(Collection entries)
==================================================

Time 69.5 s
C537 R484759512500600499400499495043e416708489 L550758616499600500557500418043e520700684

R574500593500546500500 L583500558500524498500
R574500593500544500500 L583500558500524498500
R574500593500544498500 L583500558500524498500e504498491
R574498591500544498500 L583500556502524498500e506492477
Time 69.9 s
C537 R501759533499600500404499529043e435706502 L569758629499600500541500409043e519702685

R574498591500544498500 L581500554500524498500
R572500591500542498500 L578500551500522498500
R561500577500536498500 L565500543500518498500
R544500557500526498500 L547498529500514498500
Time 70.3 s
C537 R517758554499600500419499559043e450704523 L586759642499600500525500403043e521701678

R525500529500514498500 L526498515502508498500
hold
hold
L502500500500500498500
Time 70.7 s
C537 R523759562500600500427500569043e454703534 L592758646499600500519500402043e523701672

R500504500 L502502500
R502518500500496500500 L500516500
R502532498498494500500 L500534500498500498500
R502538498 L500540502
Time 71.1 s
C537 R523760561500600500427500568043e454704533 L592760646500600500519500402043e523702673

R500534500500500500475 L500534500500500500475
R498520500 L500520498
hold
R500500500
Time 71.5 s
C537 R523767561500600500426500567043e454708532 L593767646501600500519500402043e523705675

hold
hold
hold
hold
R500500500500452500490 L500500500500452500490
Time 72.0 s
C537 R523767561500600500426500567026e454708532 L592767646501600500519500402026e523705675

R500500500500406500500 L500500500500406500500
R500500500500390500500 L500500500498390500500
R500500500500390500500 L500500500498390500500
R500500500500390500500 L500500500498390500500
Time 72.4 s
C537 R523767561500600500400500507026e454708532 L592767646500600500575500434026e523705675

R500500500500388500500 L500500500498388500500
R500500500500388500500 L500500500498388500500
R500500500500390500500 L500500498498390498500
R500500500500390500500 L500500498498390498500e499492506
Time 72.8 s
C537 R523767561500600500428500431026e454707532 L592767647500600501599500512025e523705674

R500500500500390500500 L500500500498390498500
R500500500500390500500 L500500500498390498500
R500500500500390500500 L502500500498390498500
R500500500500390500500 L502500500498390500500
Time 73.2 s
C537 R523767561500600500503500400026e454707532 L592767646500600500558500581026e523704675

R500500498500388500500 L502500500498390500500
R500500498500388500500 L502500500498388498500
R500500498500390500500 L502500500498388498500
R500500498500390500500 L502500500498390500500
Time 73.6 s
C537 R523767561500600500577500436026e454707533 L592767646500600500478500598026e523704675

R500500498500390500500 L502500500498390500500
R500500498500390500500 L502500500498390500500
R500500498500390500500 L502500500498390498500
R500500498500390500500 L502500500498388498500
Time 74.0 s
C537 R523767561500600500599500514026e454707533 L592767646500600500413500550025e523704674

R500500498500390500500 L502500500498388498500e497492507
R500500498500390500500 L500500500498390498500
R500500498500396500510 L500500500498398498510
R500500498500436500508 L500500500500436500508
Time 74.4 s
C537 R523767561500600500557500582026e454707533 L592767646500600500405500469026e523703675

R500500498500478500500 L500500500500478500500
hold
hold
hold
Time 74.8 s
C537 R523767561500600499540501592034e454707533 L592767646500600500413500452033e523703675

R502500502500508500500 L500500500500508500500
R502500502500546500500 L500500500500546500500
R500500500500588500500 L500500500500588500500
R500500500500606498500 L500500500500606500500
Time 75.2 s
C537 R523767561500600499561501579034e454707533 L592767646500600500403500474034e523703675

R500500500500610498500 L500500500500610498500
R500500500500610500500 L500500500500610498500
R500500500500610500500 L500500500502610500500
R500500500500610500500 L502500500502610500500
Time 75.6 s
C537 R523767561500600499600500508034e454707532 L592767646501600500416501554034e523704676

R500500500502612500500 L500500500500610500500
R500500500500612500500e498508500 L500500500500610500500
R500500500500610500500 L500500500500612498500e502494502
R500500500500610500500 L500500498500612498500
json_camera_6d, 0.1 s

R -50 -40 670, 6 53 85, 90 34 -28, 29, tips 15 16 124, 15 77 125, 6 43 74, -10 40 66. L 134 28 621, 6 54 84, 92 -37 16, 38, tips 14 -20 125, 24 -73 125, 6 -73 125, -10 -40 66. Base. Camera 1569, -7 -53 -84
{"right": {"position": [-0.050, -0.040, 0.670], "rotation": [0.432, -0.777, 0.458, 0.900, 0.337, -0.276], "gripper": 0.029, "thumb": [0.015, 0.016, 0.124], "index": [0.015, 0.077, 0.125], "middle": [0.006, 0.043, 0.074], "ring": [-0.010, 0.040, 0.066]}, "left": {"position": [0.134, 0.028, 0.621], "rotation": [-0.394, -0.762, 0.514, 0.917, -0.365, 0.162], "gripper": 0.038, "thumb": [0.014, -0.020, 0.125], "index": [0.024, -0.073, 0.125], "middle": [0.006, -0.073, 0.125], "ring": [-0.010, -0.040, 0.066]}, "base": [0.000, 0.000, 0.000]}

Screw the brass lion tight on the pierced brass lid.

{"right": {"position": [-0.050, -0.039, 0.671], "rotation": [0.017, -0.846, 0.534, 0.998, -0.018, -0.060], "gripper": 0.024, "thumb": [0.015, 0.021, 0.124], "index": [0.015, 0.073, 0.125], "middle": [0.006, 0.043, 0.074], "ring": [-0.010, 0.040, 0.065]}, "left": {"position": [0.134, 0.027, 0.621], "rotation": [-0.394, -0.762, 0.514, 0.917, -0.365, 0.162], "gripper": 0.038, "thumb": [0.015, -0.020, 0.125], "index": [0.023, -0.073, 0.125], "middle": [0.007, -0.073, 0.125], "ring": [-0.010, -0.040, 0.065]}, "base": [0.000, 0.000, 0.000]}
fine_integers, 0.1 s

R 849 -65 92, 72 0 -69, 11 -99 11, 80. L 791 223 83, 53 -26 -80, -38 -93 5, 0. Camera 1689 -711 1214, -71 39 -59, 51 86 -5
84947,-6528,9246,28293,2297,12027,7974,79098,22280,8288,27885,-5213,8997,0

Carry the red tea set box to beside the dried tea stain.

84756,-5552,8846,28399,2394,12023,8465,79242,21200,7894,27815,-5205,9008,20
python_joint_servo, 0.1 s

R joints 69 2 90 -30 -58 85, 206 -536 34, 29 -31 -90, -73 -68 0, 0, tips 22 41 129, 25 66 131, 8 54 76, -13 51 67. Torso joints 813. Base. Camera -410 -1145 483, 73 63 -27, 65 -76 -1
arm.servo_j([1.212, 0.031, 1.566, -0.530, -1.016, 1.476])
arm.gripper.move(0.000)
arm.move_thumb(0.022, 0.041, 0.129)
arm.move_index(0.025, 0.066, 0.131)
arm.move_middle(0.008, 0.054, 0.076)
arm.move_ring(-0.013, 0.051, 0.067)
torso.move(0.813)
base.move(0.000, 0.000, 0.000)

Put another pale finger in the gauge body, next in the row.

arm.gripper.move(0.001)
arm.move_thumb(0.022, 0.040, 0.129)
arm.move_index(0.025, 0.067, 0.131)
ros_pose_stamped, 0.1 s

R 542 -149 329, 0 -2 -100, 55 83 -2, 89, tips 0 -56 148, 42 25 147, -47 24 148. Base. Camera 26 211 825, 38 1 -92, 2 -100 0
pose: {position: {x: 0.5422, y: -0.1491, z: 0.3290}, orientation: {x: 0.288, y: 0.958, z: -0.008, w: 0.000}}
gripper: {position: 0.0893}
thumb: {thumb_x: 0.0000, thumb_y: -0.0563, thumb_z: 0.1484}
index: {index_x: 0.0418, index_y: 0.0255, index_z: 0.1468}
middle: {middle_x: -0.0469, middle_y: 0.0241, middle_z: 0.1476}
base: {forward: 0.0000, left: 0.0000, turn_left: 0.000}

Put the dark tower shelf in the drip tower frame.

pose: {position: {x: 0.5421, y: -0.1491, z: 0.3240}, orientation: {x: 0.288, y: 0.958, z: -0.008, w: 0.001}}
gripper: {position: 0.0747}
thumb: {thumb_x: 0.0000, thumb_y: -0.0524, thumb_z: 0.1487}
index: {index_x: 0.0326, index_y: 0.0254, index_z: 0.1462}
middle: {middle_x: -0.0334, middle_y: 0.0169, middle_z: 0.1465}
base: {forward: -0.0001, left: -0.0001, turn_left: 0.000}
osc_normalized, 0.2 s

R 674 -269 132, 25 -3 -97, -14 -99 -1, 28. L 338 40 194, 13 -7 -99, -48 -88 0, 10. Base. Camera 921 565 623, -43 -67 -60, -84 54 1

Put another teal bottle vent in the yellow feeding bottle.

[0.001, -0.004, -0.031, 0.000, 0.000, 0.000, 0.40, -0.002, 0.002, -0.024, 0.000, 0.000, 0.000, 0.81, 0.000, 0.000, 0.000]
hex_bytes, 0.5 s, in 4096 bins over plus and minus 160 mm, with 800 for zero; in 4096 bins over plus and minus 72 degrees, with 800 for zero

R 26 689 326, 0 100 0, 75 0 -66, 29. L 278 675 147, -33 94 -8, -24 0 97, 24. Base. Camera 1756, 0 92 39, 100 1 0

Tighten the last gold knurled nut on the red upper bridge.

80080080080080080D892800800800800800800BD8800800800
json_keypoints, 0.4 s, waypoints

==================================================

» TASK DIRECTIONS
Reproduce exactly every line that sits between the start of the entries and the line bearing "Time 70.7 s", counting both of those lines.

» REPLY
Time 69.5 s
C537 R484759512500600499400499495043e416708489 L550758616499600500557500418043e520700684

R574500593500546500500 L583500558500524498500
R574500593500544500500 L583500558500524498500
R574500593500544498500 L583500558500524498500e504498491
R574498591500544498500 L583500556502524498500e506492477
Time 69.9 s
C537 R501759533499600500404499529043e435706502 L569758629499600500541500409043e519702685

R574498591500544498500 L581500554500524498500
R572500591500542498500 L578500551500522498500
R561500577500536498500 L565500543500518498500
R544500557500526498500 L547498529500514498500
Time 70.3 s
C537 R517758554499600500419499559043e450704523 L586759642499600500525500403043e521701678

R525500529500514498500 L526498515502508498500
hold
hold
L502500500500500498500
Time 70.7 s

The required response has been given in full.